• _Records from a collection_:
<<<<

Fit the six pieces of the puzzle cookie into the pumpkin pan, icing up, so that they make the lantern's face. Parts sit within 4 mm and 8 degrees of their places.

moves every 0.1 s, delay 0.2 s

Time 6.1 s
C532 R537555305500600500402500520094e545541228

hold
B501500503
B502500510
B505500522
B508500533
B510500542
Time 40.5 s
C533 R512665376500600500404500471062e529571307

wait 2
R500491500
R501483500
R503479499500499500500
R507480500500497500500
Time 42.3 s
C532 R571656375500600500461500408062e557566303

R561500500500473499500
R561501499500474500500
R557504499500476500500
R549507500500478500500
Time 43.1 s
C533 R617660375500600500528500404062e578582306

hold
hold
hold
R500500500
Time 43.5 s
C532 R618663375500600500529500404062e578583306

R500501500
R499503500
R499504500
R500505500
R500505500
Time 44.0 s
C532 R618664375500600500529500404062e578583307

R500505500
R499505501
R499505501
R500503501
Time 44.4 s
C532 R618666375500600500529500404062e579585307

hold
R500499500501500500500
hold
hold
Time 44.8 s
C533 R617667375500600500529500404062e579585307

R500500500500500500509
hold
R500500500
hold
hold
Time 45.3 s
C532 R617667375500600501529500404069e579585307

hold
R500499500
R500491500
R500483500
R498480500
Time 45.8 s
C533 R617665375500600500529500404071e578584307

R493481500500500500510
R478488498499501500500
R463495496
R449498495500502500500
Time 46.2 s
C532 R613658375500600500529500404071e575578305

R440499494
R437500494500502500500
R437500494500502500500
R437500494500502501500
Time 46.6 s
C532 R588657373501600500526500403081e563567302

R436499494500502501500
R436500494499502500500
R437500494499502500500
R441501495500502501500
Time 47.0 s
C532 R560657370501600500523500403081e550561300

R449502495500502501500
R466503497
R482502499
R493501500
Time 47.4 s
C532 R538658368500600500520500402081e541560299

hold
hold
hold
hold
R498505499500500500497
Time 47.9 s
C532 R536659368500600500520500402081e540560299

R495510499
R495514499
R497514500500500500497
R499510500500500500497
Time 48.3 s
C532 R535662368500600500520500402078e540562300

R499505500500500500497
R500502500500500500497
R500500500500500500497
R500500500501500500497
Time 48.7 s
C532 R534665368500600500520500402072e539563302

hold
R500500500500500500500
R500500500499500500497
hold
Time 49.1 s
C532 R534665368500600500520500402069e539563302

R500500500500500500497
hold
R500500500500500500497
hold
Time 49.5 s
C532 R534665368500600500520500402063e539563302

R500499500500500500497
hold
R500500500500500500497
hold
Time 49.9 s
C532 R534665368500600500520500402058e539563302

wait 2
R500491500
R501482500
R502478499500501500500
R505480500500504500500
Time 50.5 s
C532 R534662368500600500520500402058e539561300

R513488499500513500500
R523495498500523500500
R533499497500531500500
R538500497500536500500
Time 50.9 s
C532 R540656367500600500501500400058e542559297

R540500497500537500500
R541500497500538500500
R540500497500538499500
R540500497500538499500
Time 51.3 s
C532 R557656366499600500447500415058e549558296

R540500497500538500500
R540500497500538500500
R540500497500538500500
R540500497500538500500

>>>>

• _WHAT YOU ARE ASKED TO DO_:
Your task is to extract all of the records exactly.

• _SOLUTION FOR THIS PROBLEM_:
Fit the six pieces of the puzzle cookie into the pumpkin pan, icing up, so that they make the lantern's face. Parts sit within 4 mm and 8 degrees of their places.

moves every 0.1 s, delay 0.2 s

Time 6.1 s
C532 R537555305500600500402500520094e545541228

hold
B501500503
B502500510
B505500522
B508500533
B510500542
Time 40.5 s
C533 R512665376500600500404500471062e529571307

wait 2
R500491500
R501483500
R503479499500499500500
R507480500500497500500
Time 42.3 s
C532 R571656375500600500461500408062e557566303

R561500500500473499500
R561501499500474500500
R557504499500476500500
R549507500500478500500
Time 43.1 s
C533 R617660375500600500528500404062e578582306

hold
hold
hold
R500500500
Time 43.5 s
C532 R618663375500600500529500404062e578583306

R500501500
R499503500
R499504500
R500505500
R500505500
Time 44.0 s
C532 R618664375500600500529500404062e578583307

R500505500
R499505501
R499505501
R500503501
Time 44.4 s
C532 R618666375500600500529500404062e579585307

hold
R500499500501500500500
hold
hold
Time 44.8 s
C533 R617667375500600500529500404062e579585307

R500500500500500500509
hold
R500500500
hold
hold
Time 45.3 s
C532 R617667375500600501529500404069e579585307

hold
R500499500
R500491500
R500483500
R498480500
Time 45.8 s
C533 R617665375500600500529500404071e578584307

R493481500500500500510
R478488498499501500500
R463495496
R449498495500502500500
Time 46.2 s
C532 R613658375500600500529500404071e575578305

R440499494
R437500494500502500500
R437500494500502500500
R437500494500502501500
Time 46.6 s
C532 R588657373501600500526500403081e563567302

R436499494500502501500
R436500494499502500500
R437500494499502500500
R441501495500502501500
Time 47.0 s
C532 R560657370501600500523500403081e550561300

R449502495500502501500
R466503497
R482502499
R493501500
Time 47.4 s
C532 R538658368500600500520500402081e541560299

hold
hold
hold
hold
R498505499500500500497
Time 47.9 s
C532 R536659368500600500520500402081e540560299

R495510499
R495514499
R497514500500500500497
R499510500500500500497
Time 48.3 s
C532 R535662368500600500520500402078e540562300

R499505500500500500497
R500502500500500500497
R500500500500500500497
R500500500501500500497
Time 48.7 s
C532 R534665368500600500520500402072e539563302

hold
R500500500500500500500
R500500500499500500497
hold
Time 49.1 s
C532 R534665368500600500520500402069e539563302

R500500500500500500497
hold
R500500500500500500497
hold
Time 49.5 s
C532 R534665368500600500520500402063e539563302

R500499500500500500497
hold
R500500500500500500497
hold
Time 49.9 s
C532 R534665368500600500520500402058e539563302

wait 2
R500491500
R501482500
R502478499500501500500
R505480500500504500500
Time 50.5 s
C532 R534662368500600500520500402058e539561300

R513488499500513500500
R523495498500523500500
R533499497500531500500
R538500497500536500500
Time 50.9 s
C532 R540656367500600500501500400058e542559297

R540500497500537500500
R541500497500538500500
R540500497500538499500
R540500497500538499500
Time 51.3 s
C532 R557656366499600500447500415058e549558296

R540500497500538500500
R540500497500538500500
R540500497500538500500
R540500497500538500500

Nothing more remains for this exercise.